Además, este campamento de verano cuenta con instalaciones de lujo, ya que el lugar donde se realiza la escuela de verano, dispone de una gran cantidad de zonas verdes, además de piscina, pista de fútbol, baloncesto y una amplia discoteca donde los niños puedan, desde realizar grupos organizados de baile, como hacer manualidades, juegos de creación e incluso juegos en inglés. 
Según cuenta la coordinadora de la escuela, nunca se han propuesto realizar un campamento en el que se combinen las actividades deportivas, artísticas y musicales con la idea de pernoctar, ya que al realizarse todas las actividades en un hotel y además en la época estival, es muy complicado que haya disponibles tantas habitaciones como para acoger a todos los niños. Aunque si que es verdad, según la coordinadora, que ésta sería una gran oportunidad para que niños de otras ciudades de la península viniesen hasta aquí. 

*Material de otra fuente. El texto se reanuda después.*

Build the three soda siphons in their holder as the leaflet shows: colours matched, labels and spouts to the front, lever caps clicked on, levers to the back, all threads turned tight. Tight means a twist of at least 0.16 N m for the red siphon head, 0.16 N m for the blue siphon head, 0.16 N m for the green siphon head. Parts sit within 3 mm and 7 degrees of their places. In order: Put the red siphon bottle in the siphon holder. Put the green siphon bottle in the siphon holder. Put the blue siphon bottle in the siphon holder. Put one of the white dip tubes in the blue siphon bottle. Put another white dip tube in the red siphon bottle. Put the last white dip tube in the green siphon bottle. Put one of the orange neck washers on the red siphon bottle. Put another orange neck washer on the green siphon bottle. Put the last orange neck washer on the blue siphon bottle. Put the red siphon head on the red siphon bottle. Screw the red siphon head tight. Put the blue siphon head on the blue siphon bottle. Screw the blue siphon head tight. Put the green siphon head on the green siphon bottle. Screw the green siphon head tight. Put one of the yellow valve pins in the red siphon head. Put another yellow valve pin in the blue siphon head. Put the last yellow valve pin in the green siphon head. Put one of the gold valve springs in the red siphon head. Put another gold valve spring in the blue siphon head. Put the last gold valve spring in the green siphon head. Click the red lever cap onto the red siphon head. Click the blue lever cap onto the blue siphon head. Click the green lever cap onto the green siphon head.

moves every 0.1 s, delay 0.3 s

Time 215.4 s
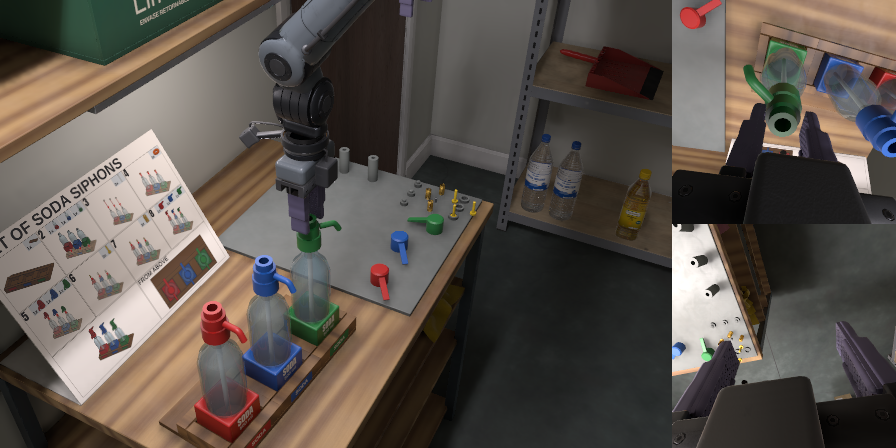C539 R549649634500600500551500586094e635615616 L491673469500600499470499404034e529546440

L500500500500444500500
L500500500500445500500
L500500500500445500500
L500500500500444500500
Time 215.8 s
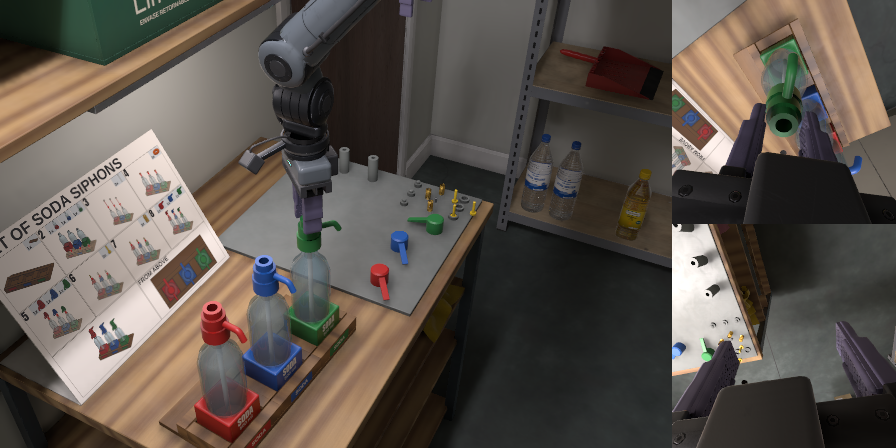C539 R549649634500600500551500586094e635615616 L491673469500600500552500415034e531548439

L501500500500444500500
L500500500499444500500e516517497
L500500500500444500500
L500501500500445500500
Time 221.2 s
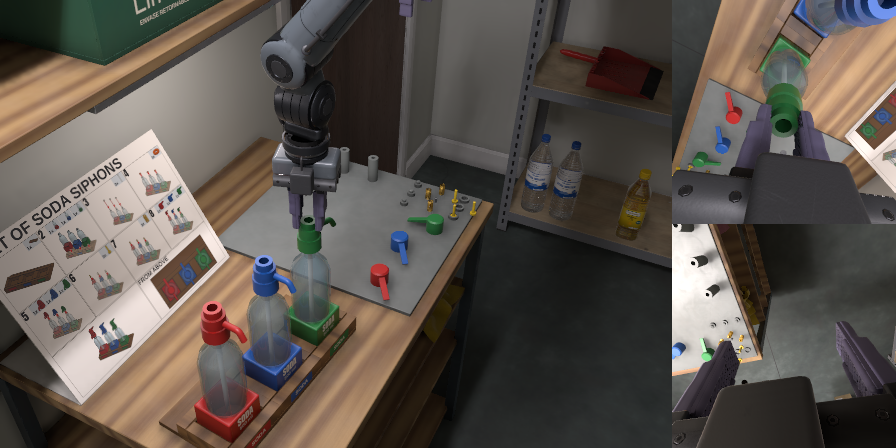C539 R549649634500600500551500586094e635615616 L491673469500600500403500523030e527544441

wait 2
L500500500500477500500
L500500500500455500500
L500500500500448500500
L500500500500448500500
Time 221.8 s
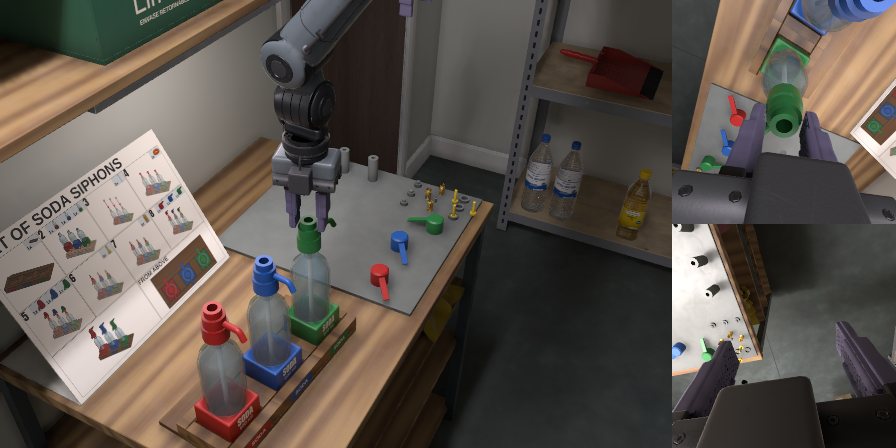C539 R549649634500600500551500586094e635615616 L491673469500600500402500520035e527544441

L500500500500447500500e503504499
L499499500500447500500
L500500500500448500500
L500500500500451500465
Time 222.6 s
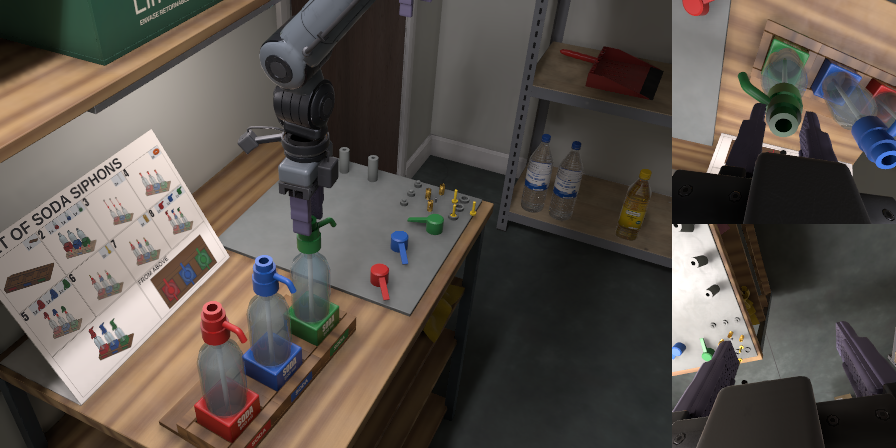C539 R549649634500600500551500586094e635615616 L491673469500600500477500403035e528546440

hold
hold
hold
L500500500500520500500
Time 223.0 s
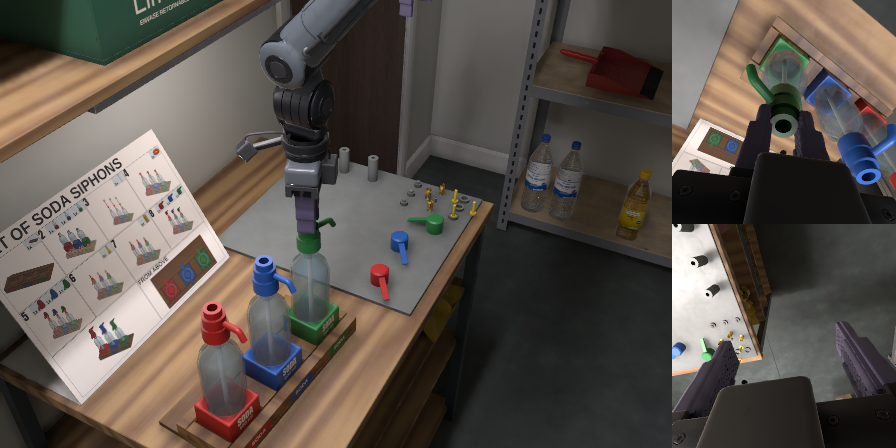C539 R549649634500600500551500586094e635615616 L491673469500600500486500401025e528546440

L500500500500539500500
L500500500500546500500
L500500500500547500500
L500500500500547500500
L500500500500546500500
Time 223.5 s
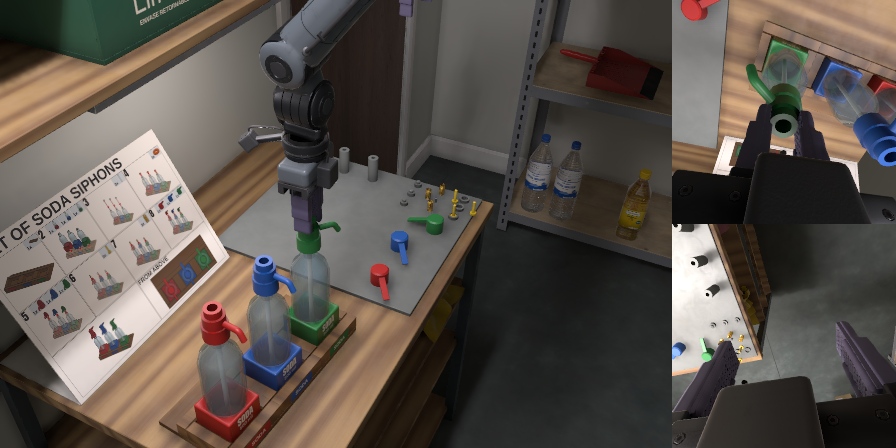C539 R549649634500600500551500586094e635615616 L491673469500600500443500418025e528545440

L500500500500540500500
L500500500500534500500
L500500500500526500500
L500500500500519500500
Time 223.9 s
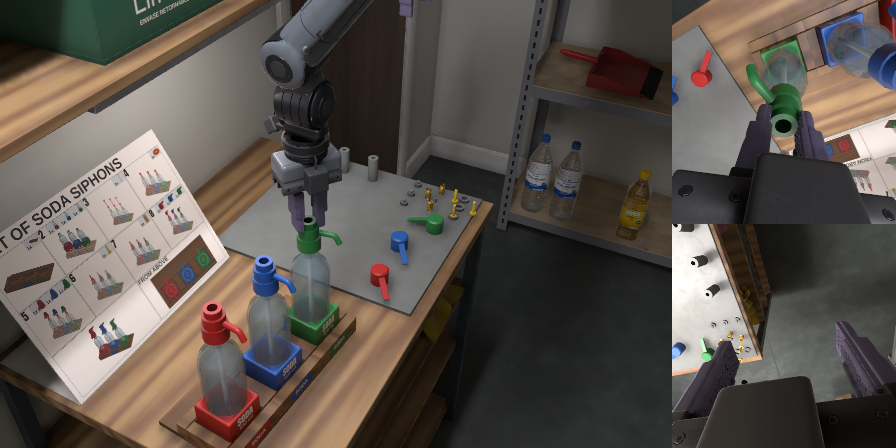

Por otra parte, este campamento aporta una gran flexibilidad, ya que ofrece a los niños la posibilidad de probar las dos vertientes de campamento y luego elegir aquella que más les interese y en la que estén más cómodos. Esto se debe a que hay  niños que, antes de comenzar los cursos, no tienen claro por qué opción decantarse y gracias a esto pueden hacer una balanza de ventajas e inconvenientes. 
«Ofrecemos tres horarios diferentes para los niños madrugadores, para los que optan por comer en la escuela y los de horario general de 9,30 a 14 horas», apunta Valero. Además, desde la dirección de la escuela también dan la oportunidad de apuntarse desde un día a los campamentos, una semana, o incluso dos, tres, cuatro o cinco semanas.